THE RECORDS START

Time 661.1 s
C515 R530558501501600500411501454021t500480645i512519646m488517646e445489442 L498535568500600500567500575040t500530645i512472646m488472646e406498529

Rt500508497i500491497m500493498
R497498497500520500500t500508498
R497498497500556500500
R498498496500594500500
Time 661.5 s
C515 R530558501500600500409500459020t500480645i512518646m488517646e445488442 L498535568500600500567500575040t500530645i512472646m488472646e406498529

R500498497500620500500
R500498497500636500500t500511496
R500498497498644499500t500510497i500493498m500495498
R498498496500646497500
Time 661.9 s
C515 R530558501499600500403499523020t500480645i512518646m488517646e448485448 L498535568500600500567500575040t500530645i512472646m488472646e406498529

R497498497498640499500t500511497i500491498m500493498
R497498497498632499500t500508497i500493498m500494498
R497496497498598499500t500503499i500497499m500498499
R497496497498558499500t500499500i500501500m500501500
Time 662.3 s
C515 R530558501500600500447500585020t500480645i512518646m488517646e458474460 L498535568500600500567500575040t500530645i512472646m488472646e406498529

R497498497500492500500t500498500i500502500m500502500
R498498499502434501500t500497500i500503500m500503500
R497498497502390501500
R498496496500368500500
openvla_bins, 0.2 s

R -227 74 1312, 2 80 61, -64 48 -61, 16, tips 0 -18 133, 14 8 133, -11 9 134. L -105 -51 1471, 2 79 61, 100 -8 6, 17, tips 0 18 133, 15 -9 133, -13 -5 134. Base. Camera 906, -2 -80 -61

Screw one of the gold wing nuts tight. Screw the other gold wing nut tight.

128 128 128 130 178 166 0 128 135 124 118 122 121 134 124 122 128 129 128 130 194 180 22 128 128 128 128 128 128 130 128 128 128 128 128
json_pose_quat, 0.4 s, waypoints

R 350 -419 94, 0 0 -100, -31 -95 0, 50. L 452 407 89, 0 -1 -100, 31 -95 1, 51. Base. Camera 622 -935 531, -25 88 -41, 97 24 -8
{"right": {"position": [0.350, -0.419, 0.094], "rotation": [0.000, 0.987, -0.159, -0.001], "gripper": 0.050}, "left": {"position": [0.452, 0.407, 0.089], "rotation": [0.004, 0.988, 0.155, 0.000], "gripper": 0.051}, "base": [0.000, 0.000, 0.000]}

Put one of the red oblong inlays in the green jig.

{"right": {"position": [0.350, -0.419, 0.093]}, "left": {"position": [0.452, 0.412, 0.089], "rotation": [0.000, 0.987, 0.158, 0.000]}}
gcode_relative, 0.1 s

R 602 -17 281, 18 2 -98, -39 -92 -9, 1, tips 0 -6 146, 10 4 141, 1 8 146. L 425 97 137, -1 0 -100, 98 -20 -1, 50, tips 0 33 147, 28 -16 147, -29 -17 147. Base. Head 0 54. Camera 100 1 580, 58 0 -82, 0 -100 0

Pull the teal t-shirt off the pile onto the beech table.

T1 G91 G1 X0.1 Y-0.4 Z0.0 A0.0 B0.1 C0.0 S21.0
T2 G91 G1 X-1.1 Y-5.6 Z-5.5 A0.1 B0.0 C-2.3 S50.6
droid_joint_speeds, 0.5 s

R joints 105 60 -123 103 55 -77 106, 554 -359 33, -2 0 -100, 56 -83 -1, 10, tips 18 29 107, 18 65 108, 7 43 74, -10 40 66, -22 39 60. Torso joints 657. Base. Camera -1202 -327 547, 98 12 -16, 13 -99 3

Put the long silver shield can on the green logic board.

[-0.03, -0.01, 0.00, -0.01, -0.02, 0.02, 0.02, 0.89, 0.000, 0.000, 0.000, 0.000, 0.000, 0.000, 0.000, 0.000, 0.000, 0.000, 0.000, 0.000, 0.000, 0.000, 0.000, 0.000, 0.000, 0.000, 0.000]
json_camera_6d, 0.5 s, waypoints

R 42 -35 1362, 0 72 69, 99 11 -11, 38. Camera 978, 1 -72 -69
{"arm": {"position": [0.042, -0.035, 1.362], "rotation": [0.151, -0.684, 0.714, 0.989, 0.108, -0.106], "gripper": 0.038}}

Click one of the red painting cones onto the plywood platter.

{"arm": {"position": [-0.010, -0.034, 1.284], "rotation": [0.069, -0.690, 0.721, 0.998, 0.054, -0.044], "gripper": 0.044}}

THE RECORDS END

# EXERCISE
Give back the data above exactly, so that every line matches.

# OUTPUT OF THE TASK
Time 661.1 s
C515 R530558501501600500411501454021t500480645i512519646m488517646e445489442 L498535568500600500567500575040t500530645i512472646m488472646e406498529

Rt500508497i500491497m500493498
R497498497500520500500t500508498
R497498497500556500500
R498498496500594500500
Time 661.5 s
C515 R530558501500600500409500459020t500480645i512518646m488517646e445488442 L498535568500600500567500575040t500530645i512472646m488472646e406498529

R500498497500620500500
R500498497500636500500t500511496
R500498497498644499500t500510497i500493498m500495498
R498498496500646497500
Time 661.9 s
C515 R530558501499600500403499523020t500480645i512518646m488517646e448485448 L498535568500600500567500575040t500530645i512472646m488472646e406498529

R497498497498640499500t500511497i500491498m500493498
R497498497498632499500t500508497i500493498m500494498
R497496497498598499500t500503499i500497499m500498499
R497496497498558499500t500499500i500501500m500501500
Time 662.3 s
C515 R530558501500600500447500585020t500480645i512518646m488517646e458474460 L498535568500600500567500575040t500530645i512472646m488472646e406498529

R497498497500492500500t500498500i500502500m500502500
R498498499502434501500t500497500i500503500m500503500
R497498497502390501500
R498496496500368500500
openvla_bins, 0.2 s

R -227 74 1312, 2 80 61, -64 48 -61, 16, tips 0 -18 133, 14 8 133, -11 9 134. L -105 -51 1471, 2 79 61, 100 -8 6, 17, tips 0 18 133, 15 -9 133, -13 -5 134. Base. Camera 906, -2 -80 -61

Screw one of the gold wing nuts tight. Screw the other gold wing nut tight.

128 128 128 130 178 166 0 128 135 124 118 122 121 134 124 122 128 129 128 130 194 180 22 128 128 128 128 128 128 130 128 128 128 128 128
json_pose_quat, 0.4 s, waypoints

R 350 -419 94, 0 0 -100, -31 -95 0, 50. L 452 407 89, 0 -1 -100, 31 -95 1, 51. Base. Camera 622 -935 531, -25 88 -41, 97 24 -8
{"right": {"position": [0.350, -0.419, 0.094], "rotation": [0.000, 0.987, -0.159, -0.001], "gripper": 0.050}, "left": {"position": [0.452, 0.407, 0.089], "rotation": [0.004, 0.988, 0.155, 0.000], "gripper": 0.051}, "base": [0.000, 0.000, 0.000]}

Put one of the red oblong inlays in the green jig.

{"right": {"position": [0.350, -0.419, 0.093]}, "left": {"position": [0.452, 0.412, 0.089], "rotation": [0.000, 0.987, 0.158, 0.000]}}
gcode_relative, 0.1 s

R 602 -17 281, 18 2 -98, -39 -92 -9, 1, tips 0 -6 146, 10 4 141, 1 8 146. L 425 97 137, -1 0 -100, 98 -20 -1, 50, tips 0 33 147, 28 -16 147, -29 -17 147. Base. Head 0 54. Camera 100 1 580, 58 0 -82, 0 -100 0

Pull the teal t-shirt off the pile onto the beech table.

T1 G91 G1 X0.1 Y-0.4 Z0.0 A0.0 B0.1 C0.0 S21.0
T2 G91 G1 X-1.1 Y-5.6 Z-5.5 A0.1 B0.0 C-2.3 S50.6
droid_joint_speeds, 0.5 s

R joints 105 60 -123 103 55 -77 106, 554 -359 33, -2 0 -100, 56 -83 -1, 10, tips 18 29 107, 18 65 108, 7 43 74, -10 40 66, -22 39 60. Torso joints 657. Base. Camera -1202 -327 547, 98 12 -16, 13 -99 3

Put the long silver shield can on the green logic board.

[-0.03, -0.01, 0.00, -0.01, -0.02, 0.02, 0.02, 0.89, 0.000, 0.000, 0.000, 0.000, 0.000, 0.000, 0.000, 0.000, 0.000, 0.000, 0.000, 0.000, 0.000, 0.000, 0.000, 0.000, 0.000, 0.000, 0.000]
json_camera_6d, 0.5 s, waypoints

R 42 -35 1362, 0 72 69, 99 11 -11, 38. Camera 978, 1 -72 -69
{"arm": {"position": [0.042, -0.035, 1.362], "rotation": [0.151, -0.684, 0.714, 0.989, 0.108, -0.106], "gripper": 0.038}}

Click one of the red painting cones onto the plywood platter.

{"arm": {"position": [-0.010, -0.034, 1.284], "rotation": [0.069, -0.690, 0.721, 0.998, 0.054, -0.044], "gripper": 0.044}}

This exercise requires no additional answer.